Shelley torna o monstro eloquente, em vez de mudo ou não-comunicativo. Que efeito tem esta escolha na nossa percepção dele?
O monstro no Frankenstein de Mary Shelly espreita para a vida tão grande como um homem, mas tão digno como um recém-nascido. Ele não consegue ler, falar ou compreender os rudimentos da interacção humana. Quando tropeça nos chalés, porém, ele aprende a linguagem observando-os e estudando sua fala. É esta aquisição da linguagem, juntamente com a eloquência que traz, que transforma o monstro de um misterioso pesadelo em uma figura simpática e trágica. Ao mostrar como a linguagem transforma o monstro, e ao contrastar o bem falado monstro com o seu igualmente articulado criador, Shelley argumenta que a comunicação verbal – mais do que a acção ou aparência – é a única forma através da qual as pessoas podem realmente compreender uma outra.
Antes de o monstro aprender a se expressar, suas ações não são menos que aterrorizantes. Sua fuga da oficina de Victor parece sinistra e seu assassinato de William aparentemente confirma a noção de que ele é um animal poderoso e maligno capaz de violência desmotivada. Sua aparência chocante não ajuda em nada. Victor assume, e Shelley nos convida a presumir junto com ele, que este ser, com seu corpo unido, sua pele amarela e seus lábios negros, deve ter uma alma que combine com sua aparência hedionda.
Quando o monstro fala, porém, ele joga suas ações numa luz diferente. Heexplains que a deserção de Victor o deixou sozinho e assustado. Ele transmite o quanto estava ferido quando percebeu que sua aparência assustava as pessoas normais. Suas histórias sobre simpatizar e ajudar secretamente as casas de campo mostram que ele tem uma natureza empática, e sua história de resgatar uma jovem e levar uma bala por seus problemas demonstra seu instinto de ajudar os mais fracos do que ele, provocando nossa indignação com a crueldade injustificada da sociedade. Até mesmo a descrição do monstro do assassinato de William torna o caso convincente de que o fúria de Victor levou o monstro à violência – não uma desculpa, de forma alguma, mas certamente uma explicação compreensível e psicologicamente credível. Ao dar ao monstro o poder da oratória, Shelley obriga-nos a considerar o seu comportamento de um ângulo completamente diferente e a simpatizar com a sua situação.

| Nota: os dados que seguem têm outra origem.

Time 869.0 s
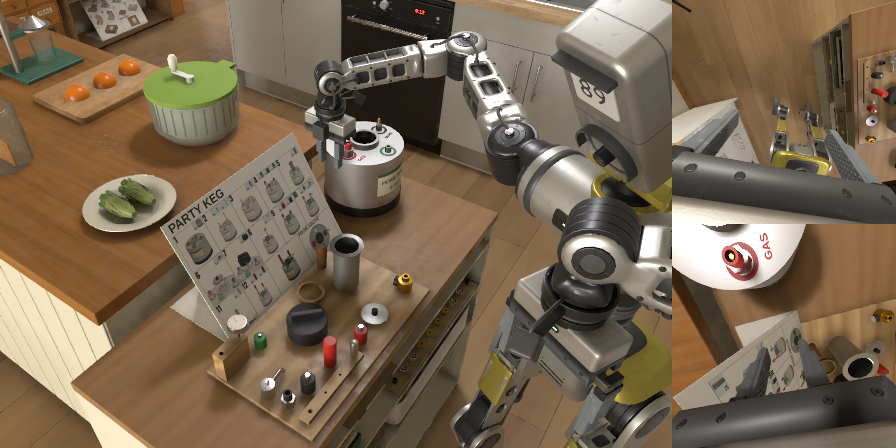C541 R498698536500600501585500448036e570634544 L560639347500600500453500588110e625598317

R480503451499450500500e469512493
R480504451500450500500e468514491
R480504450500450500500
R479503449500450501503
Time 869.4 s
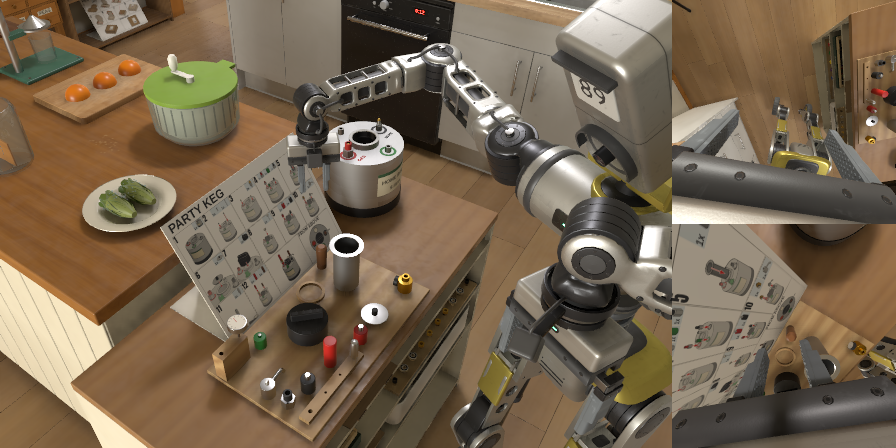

Shelley reforça a nossa simpatia pelo monstro, comparando as suas palavras com as de Victor.Frankenstein é a história de Victor; ele tem inúmeras oportunidades para argumentar o seu caso e castrar-se como o herói trágico da história. Apesar das suas tentativas de se colocar à direita, as palavras de Victor só nos alienam à medida que se acumulam. Ele se sente um pouco aliviado quando o monstro foge; ele deixa Justine ir para a morte em vez de arriscar sua reputação dizendo a verdade; ele chora e prevarica; ele insensivelmenteabandona e despreza sua própria criação. Ironicamente, Victor seria mais atraente se ele tolerasse o poder da fala. Ao contrário de seu monstro, ele não é um assassino. Por si só, o seu poder de acção parece razoável. Mas, como ele mostra a sua alma comunicando-se verbalmente conosco, os seus chefes, ele revela as motivações pouco atraentes por trás dessas ações razoáveis e perde a sua confiança e simpatia.
As palavras eloquentes do monstro não têm o efeito que ele pretende: Elas não conseguem ganhar a aprovação do vencedor ou ganhar o seu afecto. No entanto, elas têm um efeito que ele não pode prever.Ao se explicar e às suas ações, o monstro ganha o nosso favor e se transforma no herói da narrativa de Victor Frankenstein. E ao conseguir esta inversão pura, Shelleyd demonstra a esmagadora importância da linguagem na formação das identidades dos indivíduos – como também a percepção dessas identidades por outros.